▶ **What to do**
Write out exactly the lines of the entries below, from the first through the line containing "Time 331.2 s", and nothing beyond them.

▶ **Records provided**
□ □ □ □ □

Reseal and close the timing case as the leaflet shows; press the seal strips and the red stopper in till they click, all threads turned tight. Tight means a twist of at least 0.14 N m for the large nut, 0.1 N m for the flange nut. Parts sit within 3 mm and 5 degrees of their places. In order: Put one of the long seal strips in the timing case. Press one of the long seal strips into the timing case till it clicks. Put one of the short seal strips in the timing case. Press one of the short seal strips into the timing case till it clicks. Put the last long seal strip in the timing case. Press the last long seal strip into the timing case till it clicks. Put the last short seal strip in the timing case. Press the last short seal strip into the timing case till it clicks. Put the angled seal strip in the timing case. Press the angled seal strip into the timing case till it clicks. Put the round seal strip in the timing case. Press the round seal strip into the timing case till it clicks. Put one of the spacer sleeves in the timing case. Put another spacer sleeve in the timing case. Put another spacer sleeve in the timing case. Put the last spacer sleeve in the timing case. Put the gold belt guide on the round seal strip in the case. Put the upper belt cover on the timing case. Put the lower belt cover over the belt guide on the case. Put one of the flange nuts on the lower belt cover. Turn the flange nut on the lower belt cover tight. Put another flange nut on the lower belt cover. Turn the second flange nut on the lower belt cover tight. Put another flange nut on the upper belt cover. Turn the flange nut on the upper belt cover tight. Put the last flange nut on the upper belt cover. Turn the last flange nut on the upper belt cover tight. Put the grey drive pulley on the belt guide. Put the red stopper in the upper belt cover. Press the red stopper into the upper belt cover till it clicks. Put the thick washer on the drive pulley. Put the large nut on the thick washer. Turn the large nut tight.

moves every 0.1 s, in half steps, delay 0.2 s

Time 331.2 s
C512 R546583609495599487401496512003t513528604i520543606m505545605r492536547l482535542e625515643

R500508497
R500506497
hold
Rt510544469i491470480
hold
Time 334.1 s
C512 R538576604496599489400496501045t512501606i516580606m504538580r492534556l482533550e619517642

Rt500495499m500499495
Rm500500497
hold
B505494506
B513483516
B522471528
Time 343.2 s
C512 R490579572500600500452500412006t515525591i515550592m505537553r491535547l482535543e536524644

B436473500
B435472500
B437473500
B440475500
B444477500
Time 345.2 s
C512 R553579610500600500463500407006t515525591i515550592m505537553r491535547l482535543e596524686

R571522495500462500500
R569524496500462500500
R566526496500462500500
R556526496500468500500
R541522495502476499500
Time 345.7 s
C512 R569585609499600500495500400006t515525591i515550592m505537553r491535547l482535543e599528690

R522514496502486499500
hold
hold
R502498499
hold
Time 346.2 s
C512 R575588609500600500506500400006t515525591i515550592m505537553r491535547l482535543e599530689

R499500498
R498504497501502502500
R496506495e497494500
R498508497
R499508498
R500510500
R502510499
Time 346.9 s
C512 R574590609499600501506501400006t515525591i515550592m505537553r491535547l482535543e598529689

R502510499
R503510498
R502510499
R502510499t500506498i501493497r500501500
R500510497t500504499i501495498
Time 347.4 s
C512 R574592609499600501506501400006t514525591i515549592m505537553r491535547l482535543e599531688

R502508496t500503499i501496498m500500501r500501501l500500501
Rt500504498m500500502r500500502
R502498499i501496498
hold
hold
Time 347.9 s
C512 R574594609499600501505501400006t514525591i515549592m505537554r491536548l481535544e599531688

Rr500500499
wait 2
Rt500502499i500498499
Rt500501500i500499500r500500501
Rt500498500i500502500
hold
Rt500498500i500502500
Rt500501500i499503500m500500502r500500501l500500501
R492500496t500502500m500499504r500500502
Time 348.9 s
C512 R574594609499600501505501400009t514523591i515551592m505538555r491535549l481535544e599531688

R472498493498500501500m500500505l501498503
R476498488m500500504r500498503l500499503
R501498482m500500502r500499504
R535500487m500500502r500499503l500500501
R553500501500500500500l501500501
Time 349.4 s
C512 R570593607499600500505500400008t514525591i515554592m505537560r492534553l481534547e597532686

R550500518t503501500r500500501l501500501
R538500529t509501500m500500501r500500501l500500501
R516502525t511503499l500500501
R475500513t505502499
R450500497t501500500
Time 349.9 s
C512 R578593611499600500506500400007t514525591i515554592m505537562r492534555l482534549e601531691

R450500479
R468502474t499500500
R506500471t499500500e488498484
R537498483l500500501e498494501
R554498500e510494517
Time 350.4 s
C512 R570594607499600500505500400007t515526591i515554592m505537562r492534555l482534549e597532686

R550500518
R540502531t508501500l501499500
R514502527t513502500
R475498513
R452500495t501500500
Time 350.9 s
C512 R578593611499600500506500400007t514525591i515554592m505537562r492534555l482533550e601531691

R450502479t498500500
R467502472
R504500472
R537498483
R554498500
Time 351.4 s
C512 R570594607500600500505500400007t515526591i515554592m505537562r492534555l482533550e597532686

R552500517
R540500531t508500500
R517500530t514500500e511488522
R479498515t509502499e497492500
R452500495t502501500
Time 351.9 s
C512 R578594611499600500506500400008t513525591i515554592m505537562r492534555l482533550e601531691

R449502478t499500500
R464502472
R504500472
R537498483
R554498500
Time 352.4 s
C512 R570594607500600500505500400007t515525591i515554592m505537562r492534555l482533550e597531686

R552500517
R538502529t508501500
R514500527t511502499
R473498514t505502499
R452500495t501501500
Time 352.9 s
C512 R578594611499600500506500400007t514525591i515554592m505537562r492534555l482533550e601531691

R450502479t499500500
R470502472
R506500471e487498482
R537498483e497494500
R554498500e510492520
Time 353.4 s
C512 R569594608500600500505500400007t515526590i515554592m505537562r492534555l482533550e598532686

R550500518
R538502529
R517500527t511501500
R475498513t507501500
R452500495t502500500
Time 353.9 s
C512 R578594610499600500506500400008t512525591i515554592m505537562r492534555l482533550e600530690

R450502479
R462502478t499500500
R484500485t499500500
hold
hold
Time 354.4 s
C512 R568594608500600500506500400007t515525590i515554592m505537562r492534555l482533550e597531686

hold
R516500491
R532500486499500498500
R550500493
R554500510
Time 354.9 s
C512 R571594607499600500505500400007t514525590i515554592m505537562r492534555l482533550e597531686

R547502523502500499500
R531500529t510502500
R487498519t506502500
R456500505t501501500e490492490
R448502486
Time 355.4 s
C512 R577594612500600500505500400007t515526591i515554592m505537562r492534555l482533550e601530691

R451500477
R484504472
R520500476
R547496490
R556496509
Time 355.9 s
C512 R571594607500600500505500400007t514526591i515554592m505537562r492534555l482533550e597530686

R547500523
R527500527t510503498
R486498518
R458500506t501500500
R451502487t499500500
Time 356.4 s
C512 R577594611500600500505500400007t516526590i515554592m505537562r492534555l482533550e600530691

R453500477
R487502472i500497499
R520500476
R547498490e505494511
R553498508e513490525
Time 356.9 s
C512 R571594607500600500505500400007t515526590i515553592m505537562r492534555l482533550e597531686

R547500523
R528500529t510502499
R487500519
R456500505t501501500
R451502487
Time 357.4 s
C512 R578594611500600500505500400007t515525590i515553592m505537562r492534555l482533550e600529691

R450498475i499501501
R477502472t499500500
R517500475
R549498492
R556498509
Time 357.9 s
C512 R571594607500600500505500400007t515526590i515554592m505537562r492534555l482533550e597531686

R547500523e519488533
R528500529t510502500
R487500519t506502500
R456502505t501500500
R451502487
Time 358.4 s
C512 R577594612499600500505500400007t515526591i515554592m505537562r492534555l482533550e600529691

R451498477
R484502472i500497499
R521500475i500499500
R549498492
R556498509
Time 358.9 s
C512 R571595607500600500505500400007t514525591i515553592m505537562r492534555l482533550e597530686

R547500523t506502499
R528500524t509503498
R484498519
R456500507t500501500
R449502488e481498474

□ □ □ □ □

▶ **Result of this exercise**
Reseal and close the timing case as the leaflet shows; press the seal strips and the red stopper in till they click, all threads turned tight. Tight means a twist of at least 0.14 N m for the large nut, 0.1 N m for the flange nut. Parts sit within 3 mm and 5 degrees of their places. In order: Put one of the long seal strips in the timing case. Press one of the long seal strips into the timing case till it clicks. Put one of the short seal strips in the timing case. Press one of the short seal strips into the timing case till it clicks. Put the last long seal strip in the timing case. Press the last long seal strip into the timing case till it clicks. Put the last short seal strip in the timing case. Press the last short seal strip into the timing case till it clicks. Put the angled seal strip in the timing case. Press the angled seal strip into the timing case till it clicks. Put the round seal strip in the timing case. Press the round seal strip into the timing case till it clicks. Put one of the spacer sleeves in the timing case. Put another spacer sleeve in the timing case. Put another spacer sleeve in the timing case. Put the last spacer sleeve in the timing case. Put the gold belt guide on the round seal strip in the case. Put the upper belt cover on the timing case. Put the lower belt cover over the belt guide on the case. Put one of the flange nuts on the lower belt cover. Turn the flange nut on the lower belt cover tight. Put another flange nut on the lower belt cover. Turn the second flange nut on the lower belt cover tight. Put another flange nut on the upper belt cover. Turn the flange nut on the upper belt cover tight. Put the last flange nut on the upper belt cover. Turn the last flange nut on the upper belt cover tight. Put the grey drive pulley on the belt guide. Put the red stopper in the upper belt cover. Press the red stopper into the upper belt cover till it clicks. Put the thick washer on the drive pulley. Put the large nut on the thick washer. Turn the large nut tight.

moves every 0.1 s, in half steps, delay 0.2 s

Time 331.2 s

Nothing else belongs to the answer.